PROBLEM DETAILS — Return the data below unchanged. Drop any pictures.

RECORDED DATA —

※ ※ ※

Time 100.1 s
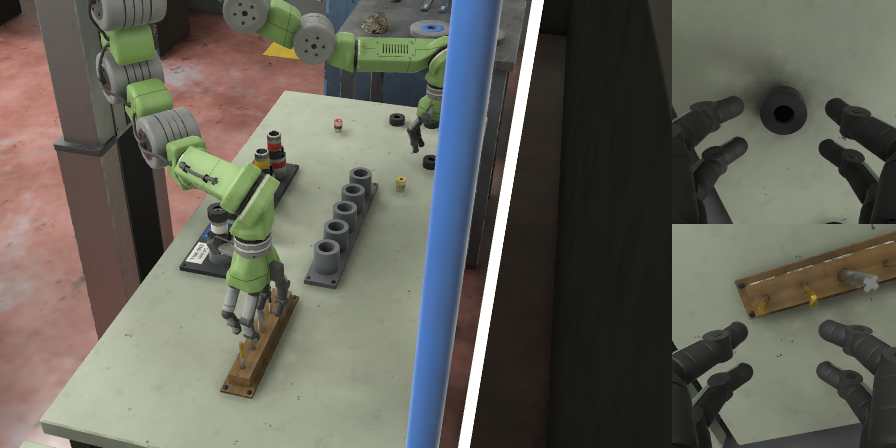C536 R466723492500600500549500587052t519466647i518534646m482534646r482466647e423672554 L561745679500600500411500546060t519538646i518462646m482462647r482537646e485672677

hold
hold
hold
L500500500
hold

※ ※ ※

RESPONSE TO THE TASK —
Time 100.1 s
C536 R466723492500600500549500587052t519466647i518534646m482534646r482466647e423672554 L561745679500600500411500546060t519538646i518462646m482462647r482537646e485672677

hold
hold
hold
L500500500
hold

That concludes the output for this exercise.